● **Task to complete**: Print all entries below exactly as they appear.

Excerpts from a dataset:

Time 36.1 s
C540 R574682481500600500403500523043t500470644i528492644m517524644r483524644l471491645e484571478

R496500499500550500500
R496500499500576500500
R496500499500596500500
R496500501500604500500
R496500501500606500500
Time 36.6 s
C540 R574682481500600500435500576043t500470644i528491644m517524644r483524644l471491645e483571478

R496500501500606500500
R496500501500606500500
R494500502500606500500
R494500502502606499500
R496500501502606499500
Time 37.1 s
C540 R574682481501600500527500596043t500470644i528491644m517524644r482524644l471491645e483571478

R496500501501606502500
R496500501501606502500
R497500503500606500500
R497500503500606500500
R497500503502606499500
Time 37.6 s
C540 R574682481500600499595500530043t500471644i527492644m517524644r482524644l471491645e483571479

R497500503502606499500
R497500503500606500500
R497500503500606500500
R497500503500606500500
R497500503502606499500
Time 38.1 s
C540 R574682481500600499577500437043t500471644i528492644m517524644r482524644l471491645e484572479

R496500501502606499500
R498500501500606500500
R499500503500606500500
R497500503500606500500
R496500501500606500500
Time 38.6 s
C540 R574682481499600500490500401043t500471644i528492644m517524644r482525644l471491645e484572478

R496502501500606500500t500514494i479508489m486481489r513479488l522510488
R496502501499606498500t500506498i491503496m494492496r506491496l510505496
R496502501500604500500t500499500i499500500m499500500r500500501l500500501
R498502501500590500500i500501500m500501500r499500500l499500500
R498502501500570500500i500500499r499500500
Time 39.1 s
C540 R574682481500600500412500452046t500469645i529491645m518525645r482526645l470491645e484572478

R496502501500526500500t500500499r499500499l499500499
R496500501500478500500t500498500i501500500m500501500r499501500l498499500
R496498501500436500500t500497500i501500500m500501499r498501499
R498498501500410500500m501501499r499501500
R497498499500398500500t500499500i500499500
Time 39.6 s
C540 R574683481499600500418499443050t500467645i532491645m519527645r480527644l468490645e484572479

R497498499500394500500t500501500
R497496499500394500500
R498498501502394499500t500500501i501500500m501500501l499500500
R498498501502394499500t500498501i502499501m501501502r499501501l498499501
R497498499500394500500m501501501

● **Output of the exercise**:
Time 36.1 s
C540 R574682481500600500403500523043t500470644i528492644m517524644r483524644l471491645e484571478

R496500499500550500500
R496500499500576500500
R496500499500596500500
R496500501500604500500
R496500501500606500500
Time 36.6 s
C540 R574682481500600500435500576043t500470644i528491644m517524644r483524644l471491645e483571478

R496500501500606500500
R496500501500606500500
R494500502500606500500
R494500502502606499500
R496500501502606499500
Time 37.1 s
C540 R574682481501600500527500596043t500470644i528491644m517524644r482524644l471491645e483571478

R496500501501606502500
R496500501501606502500
R497500503500606500500
R497500503500606500500
R497500503502606499500
Time 37.6 s
C540 R574682481500600499595500530043t500471644i527492644m517524644r482524644l471491645e483571479

R497500503502606499500
R497500503500606500500
R497500503500606500500
R497500503500606500500
R497500503502606499500
Time 38.1 s
C540 R574682481500600499577500437043t500471644i528492644m517524644r482524644l471491645e484572479

R496500501502606499500
R498500501500606500500
R499500503500606500500
R497500503500606500500
R496500501500606500500
Time 38.6 s
C540 R574682481499600500490500401043t500471644i528492644m517524644r482525644l471491645e484572478

R496502501500606500500t500514494i479508489m486481489r513479488l522510488
R496502501499606498500t500506498i491503496m494492496r506491496l510505496
R496502501500604500500t500499500i499500500m499500500r500500501l500500501
R498502501500590500500i500501500m500501500r499500500l499500500
R498502501500570500500i500500499r499500500
Time 39.1 s
C540 R574682481500600500412500452046t500469645i529491645m518525645r482526645l470491645e484572478

R496502501500526500500t500500499r499500499l499500499
R496500501500478500500t500498500i501500500m500501500r499501500l498499500
R496498501500436500500t500497500i501500500m500501499r498501499
R498498501500410500500m501501499r499501500
R497498499500398500500t500499500i500499500
Time 39.6 s
C540 R574683481499600500418499443050t500467645i532491645m519527645r480527644l468490645e484572479

R497498499500394500500t500501500
R497496499500394500500
R498498501502394499500t500500501i501500500m501500501l499500500
R498498501502394499500t500498501i502499501m501501502r499501501l498499501
R497498499500394500500m501501501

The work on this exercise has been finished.